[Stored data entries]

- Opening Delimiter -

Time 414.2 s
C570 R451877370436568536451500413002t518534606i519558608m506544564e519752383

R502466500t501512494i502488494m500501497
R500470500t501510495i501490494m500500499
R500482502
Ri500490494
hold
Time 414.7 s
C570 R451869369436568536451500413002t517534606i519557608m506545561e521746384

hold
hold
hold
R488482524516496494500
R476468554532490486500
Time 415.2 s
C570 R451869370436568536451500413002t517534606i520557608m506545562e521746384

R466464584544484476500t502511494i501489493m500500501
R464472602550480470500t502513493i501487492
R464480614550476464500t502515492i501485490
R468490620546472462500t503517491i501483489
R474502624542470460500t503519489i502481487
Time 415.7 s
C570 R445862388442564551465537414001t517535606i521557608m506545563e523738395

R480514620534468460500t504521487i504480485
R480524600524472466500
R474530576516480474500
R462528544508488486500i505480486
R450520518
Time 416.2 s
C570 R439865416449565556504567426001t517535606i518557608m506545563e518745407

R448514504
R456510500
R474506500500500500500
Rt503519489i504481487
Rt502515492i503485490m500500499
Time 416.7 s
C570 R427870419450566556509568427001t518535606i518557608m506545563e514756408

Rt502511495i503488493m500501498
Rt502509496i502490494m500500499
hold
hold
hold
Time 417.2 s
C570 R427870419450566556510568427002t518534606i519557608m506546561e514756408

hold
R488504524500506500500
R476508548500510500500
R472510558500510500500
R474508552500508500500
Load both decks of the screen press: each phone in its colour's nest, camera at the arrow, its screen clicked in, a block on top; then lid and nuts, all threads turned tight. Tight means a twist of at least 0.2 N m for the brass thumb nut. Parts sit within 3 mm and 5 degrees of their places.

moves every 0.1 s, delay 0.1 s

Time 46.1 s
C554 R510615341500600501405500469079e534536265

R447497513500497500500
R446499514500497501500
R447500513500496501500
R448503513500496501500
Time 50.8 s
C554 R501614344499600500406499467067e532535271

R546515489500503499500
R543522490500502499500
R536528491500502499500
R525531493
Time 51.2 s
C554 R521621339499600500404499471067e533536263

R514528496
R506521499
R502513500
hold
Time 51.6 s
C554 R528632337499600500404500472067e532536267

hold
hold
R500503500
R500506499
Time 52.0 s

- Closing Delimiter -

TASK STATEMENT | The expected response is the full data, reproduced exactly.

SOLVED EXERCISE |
Time 414.2 s
C570 R451877370436568536451500413002t518534606i519558608m506544564e519752383

R502466500t501512494i502488494m500501497
R500470500t501510495i501490494m500500499
R500482502
Ri500490494
hold
Time 414.7 s
C570 R451869369436568536451500413002t517534606i519557608m506545561e521746384

hold
hold
hold
R488482524516496494500
R476468554532490486500
Time 415.2 s
C570 R451869370436568536451500413002t517534606i520557608m506545562e521746384

R466464584544484476500t502511494i501489493m500500501
R464472602550480470500t502513493i501487492
R464480614550476464500t502515492i501485490
R468490620546472462500t503517491i501483489
R474502624542470460500t503519489i502481487
Time 415.7 s
C570 R445862388442564551465537414001t517535606i521557608m506545563e523738395

R480514620534468460500t504521487i504480485
R480524600524472466500
R474530576516480474500
R462528544508488486500i505480486
R450520518
Time 416.2 s
C570 R439865416449565556504567426001t517535606i518557608m506545563e518745407

R448514504
R456510500
R474506500500500500500
Rt503519489i504481487
Rt502515492i503485490m500500499
Time 416.7 s
C570 R427870419450566556509568427001t518535606i518557608m506545563e514756408

Rt502511495i503488493m500501498
Rt502509496i502490494m500500499
hold
hold
hold
Time 417.2 s
C570 R427870419450566556510568427002t518534606i519557608m506546561e514756408

hold
R488504524500506500500
R476508548500510500500
R472510558500510500500
R474508552500508500500
Load both decks of the screen press: each phone in its colour's nest, camera at the arrow, its screen clicked in, a block on top; then lid and nuts, all threads turned tight. Tight means a twist of at least 0.2 N m for the brass thumb nut. Parts sit within 3 mm and 5 degrees of their places.

moves every 0.1 s, delay 0.1 s

Time 46.1 s
C554 R510615341500600501405500469079e534536265

R447497513500497500500
R446499514500497501500
R447500513500496501500
R448503513500496501500
Time 50.8 s
C554 R501614344499600500406499467067e532535271

R546515489500503499500
R543522490500502499500
R536528491500502499500
R525531493
Time 51.2 s
C554 R521621339499600500404499471067e533536263

R514528496
R506521499
R502513500
hold
Time 51.6 s
C554 R528632337499600500404500472067e532536267

hold
hold
R500503500
R500506499
Time 52.0 s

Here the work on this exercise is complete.